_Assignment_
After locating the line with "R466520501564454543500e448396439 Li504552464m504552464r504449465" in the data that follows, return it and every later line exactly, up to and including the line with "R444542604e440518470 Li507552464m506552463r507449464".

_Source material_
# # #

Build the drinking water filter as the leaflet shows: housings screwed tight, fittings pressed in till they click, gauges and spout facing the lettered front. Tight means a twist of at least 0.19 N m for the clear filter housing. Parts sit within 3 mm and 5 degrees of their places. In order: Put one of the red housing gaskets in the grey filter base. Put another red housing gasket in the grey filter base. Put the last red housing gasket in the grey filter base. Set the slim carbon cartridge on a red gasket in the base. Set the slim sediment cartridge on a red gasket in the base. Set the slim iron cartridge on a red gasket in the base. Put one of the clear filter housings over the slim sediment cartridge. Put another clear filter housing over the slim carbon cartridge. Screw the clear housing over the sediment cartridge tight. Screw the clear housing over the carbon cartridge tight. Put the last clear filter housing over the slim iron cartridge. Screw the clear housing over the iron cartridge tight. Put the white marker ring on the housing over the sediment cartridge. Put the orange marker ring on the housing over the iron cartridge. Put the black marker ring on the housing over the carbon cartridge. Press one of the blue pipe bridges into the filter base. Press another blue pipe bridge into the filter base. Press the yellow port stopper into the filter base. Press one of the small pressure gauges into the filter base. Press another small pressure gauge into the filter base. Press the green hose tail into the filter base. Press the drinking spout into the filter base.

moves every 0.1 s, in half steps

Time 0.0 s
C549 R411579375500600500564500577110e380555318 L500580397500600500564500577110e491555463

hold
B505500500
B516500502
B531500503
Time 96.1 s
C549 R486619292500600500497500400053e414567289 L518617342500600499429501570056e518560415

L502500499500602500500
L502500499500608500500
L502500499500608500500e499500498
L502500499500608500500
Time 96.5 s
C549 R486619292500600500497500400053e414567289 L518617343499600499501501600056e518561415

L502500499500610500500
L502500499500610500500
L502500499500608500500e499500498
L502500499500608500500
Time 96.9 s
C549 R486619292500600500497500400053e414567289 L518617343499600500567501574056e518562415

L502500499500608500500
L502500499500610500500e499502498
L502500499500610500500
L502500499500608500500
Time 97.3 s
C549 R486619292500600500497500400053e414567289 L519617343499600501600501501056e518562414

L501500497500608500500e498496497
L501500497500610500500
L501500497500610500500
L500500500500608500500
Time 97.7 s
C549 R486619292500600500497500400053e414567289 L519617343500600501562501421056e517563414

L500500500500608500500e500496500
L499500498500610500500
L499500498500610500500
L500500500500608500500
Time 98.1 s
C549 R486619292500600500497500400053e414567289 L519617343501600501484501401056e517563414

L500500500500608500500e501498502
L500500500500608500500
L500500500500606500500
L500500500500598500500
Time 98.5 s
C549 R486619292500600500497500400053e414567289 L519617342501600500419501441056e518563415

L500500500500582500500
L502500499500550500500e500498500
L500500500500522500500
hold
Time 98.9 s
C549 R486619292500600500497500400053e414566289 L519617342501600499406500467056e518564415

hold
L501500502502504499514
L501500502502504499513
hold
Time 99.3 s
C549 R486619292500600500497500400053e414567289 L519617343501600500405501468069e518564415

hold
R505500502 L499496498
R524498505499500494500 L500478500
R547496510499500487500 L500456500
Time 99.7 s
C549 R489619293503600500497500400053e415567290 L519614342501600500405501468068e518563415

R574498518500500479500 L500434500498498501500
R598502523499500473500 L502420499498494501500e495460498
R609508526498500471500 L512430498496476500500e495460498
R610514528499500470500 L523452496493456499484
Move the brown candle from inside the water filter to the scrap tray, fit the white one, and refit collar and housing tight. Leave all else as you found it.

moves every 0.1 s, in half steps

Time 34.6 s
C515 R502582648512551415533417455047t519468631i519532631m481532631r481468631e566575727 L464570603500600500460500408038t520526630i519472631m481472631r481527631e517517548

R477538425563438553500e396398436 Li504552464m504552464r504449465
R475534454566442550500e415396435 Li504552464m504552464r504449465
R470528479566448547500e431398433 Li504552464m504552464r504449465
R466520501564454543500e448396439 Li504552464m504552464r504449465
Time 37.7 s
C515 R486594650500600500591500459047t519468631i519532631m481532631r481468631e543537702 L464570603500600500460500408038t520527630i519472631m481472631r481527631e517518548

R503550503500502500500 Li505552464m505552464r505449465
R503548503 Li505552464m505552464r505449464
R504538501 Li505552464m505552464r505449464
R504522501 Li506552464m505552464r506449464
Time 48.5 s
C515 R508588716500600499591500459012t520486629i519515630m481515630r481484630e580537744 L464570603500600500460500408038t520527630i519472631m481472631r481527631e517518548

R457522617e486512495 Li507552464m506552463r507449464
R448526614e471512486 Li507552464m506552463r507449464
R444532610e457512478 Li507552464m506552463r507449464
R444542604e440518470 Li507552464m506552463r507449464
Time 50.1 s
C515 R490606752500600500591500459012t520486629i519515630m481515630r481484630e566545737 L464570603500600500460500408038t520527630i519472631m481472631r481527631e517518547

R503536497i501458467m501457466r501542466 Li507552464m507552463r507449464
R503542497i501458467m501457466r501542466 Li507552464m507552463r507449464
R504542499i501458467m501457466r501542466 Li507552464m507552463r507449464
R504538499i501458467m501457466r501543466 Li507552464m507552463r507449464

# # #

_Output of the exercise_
R466520501564454543500e448396439 Li504552464m504552464r504449465
Time 37.7 s
C515 R486594650500600500591500459047t519468631i519532631m481532631r481468631e543537702 L464570603500600500460500408038t520527630i519472631m481472631r481527631e517518548

R503550503500502500500 Li505552464m505552464r505449465
R503548503 Li505552464m505552464r505449464
R504538501 Li505552464m505552464r505449464
R504522501 Li506552464m505552464r506449464
Time 48.5 s
C515 R508588716500600499591500459012t520486629i519515630m481515630r481484630e580537744 L464570603500600500460500408038t520527630i519472631m481472631r481527631e517518548

R457522617e486512495 Li507552464m506552463r507449464
R448526614e471512486 Li507552464m506552463r507449464
R444532610e457512478 Li507552464m506552463r507449464
R444542604e440518470 Li507552464m506552463r507449464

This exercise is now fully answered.